The paper focuses on the consistent trend of imbalance in the improvement of latency to the improvement of bandwidth(b/w), across different technology areas. The author explained some plausible reasons behind the imbalance and described a few commonly used techniques used to cope with this.

Across technologies such as processor, memory, network or disk, it is observed that b/w has improved much faster than latency. More specifically, across these technologies; in the time taken by b/w to double, latency has only improved by around 30%. This trend holds true across technological milestones of varying time intervals, in all these areas. We know b/w can be expressed as product between frequency(inverse of latency) and amount of bits/data accessed/transferred in parallel. Now, with Moore's law holding good, transistors are becoming smaller and faster. Faster transistor helps improving both latency and b/w. Chips are having more of transistors as well, which helps b/w, as parallelism can be leveraged from larger number of transistors, but it hurts latency as it requires coordinating among large number of transistors. Moreover as wire delay does not scale well, larger chips make it longer to travel across chip, thus hurting latency. From the definition of b/w its clear that improvement(decrease) of latency directly helps improvement(increase) of b/w, but not vice versa. Improvement in parallelism in accessing data helps b/w, but not latency. Distance sets a lower limit on latency as we can travel no faster than light, whereas there is no such bound on the amount of parallelism that can be exploited to help b/w. Another reason may be the commercial motivation to improve b/w more, as probably its easier to convince customer with higher b/w than with lower latency. Sometimes improvement in b/w comes at the cost of latency as techniques helping b/w,e.g buffering or adding more modules to exploit parallelism, may hurt latency. S/w overhead may hurt latency more as its effect on b/w may be more easily amortized over larger messages. Author notices that there are techniques which try to cope with this. Among them caching is a widely used; where locality of reference is exploited to service many requests with smaller latency. Duplicating data also helps hiding some latency. Prediction is another way to overlap or hide latency. But author thought that this disparity may turn more ugly, as all of these techniques have already reached its' pinnacle. Author suggested that while designing a system, it will be wiser to pick a design that better leverages improvement in b/w than one which relies more on latency.

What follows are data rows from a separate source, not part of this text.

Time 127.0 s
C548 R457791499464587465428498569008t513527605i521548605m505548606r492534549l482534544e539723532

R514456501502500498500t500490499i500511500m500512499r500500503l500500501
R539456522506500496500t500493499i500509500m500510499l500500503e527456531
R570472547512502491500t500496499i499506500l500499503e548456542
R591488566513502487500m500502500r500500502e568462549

The paper makes a nice observation about the disparity between b/w and latency and tries explain few reasons behind it. The author gives some valuable suggestions on coping with this in designing a new system. But the question that remained unanswered was why should we worry about this disparity in b/w and latency? It was not clear, why the author thought that finding a new trick to hide latency, will be tougher now. The author opined that b/w is redundant; but with advent of multicores chips, does it hold true in regard to memory b/w requirement?